Under apartheid expenditure on black children was 10% of the education spend of a white child. Although race is no longer a feature of government education spending, class differentiation has ensured that those racial and class cleavages remain except for the growth of a small black middle class able to take advantage of greater educational opportunities and widening educational access.

The annual ritual of the matric pass rate where the top performers are paraded on public platforms and the media celebrates especially those who slip through the cracks of dysfunctional schools are used to falsely generalise their success as a matter of individual will and determination. They conveniently ignore the capitalist socio-economic and institutional factors which make education difficult for most poor and working-class students.

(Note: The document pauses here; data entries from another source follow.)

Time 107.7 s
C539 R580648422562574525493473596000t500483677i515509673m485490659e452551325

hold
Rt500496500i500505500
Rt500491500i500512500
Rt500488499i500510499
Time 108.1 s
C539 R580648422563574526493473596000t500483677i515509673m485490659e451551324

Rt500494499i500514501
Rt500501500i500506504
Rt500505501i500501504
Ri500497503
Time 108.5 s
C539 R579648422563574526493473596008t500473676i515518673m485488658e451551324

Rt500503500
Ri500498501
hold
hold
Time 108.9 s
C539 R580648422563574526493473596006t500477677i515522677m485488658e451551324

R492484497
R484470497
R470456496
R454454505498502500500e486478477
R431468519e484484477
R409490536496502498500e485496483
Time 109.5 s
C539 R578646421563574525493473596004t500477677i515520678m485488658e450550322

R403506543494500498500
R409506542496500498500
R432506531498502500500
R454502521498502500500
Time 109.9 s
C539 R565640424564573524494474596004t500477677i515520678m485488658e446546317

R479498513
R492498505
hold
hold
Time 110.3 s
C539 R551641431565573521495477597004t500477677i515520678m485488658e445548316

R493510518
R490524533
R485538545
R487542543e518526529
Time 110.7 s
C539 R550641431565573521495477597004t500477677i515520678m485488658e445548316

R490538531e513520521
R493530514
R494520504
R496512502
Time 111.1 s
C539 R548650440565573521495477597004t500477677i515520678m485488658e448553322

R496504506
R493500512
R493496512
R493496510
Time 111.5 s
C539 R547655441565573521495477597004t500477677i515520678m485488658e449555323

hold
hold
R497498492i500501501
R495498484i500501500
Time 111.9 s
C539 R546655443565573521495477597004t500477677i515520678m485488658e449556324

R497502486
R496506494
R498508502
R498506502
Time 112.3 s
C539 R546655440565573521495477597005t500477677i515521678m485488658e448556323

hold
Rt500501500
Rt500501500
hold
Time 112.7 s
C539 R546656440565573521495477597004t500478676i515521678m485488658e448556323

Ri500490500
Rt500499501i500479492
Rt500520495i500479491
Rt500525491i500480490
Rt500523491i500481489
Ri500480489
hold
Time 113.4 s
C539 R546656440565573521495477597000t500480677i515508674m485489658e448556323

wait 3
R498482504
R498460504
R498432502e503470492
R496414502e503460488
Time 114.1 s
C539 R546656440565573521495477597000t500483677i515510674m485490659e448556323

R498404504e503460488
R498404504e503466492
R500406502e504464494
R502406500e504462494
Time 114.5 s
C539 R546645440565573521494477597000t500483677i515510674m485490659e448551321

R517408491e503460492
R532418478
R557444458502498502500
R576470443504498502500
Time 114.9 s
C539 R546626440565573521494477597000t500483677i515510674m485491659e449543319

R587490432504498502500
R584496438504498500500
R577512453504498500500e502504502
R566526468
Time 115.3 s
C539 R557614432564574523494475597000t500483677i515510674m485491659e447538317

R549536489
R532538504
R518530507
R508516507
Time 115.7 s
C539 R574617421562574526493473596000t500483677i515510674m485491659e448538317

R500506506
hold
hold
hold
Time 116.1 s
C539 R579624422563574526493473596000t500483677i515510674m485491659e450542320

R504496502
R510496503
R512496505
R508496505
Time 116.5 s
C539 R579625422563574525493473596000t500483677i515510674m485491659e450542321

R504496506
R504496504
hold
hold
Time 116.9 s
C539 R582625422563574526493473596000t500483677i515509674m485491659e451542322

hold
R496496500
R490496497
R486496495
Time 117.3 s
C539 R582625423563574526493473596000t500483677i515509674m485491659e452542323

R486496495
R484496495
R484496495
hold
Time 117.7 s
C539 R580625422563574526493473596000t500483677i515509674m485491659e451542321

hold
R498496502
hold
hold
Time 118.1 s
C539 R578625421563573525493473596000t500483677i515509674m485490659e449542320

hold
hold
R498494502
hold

Build a movement of struggle to unite students and youth

Thus, while it is important that we continue to demand for our schools to be fixed, we cannot lose sight of the fact that these problems are rooted in the structural inequalities and the economic policies that reinforced them. Privatisation and outsourcing of basic services like cleaning, security and transport should be provided directly by the schools or the state. Schools should not be sites for feeding schemes let alone, like other outsourced services, be put out to tender for self-enrichment in the name development.

To honour the martyrs of June 1976, we demand the following as a minimum programme:

On Schools

  • The immediate employment of all unemployed teachers
  • The immediate doubling of the numbers of teachers trained annually by the universities over the next five years
  • The immediate importation of foreign maths and science teachers to address the shortage in these subjects
  • Establish a dedicated unit in the Department of Basic Education to develop and coordinate a comprehensive Continuous Teachers Professional Development programme
  • An incentive scheme to attract experienced teachers especially in science and maths to rural areas and poor township schools

On school management and governance

  • A comprehensive training and development programme for SGBs
  • Adoption of clear criteria and transparent procedures for the appointment of staff
  • The separation of managers and staff in membership of trade unions
  • Enforcement of education policy and labour laws compliance in independent schools

Through the ‘76 Uprising the youth made a major contribution to the ultimate defeat of apartheid, it is imperative that the current generation of youth draw the lessons of their struggle and those who came after them to build a movement of students and youth that can contribute to dismantling capitalism and replacing it with socialism.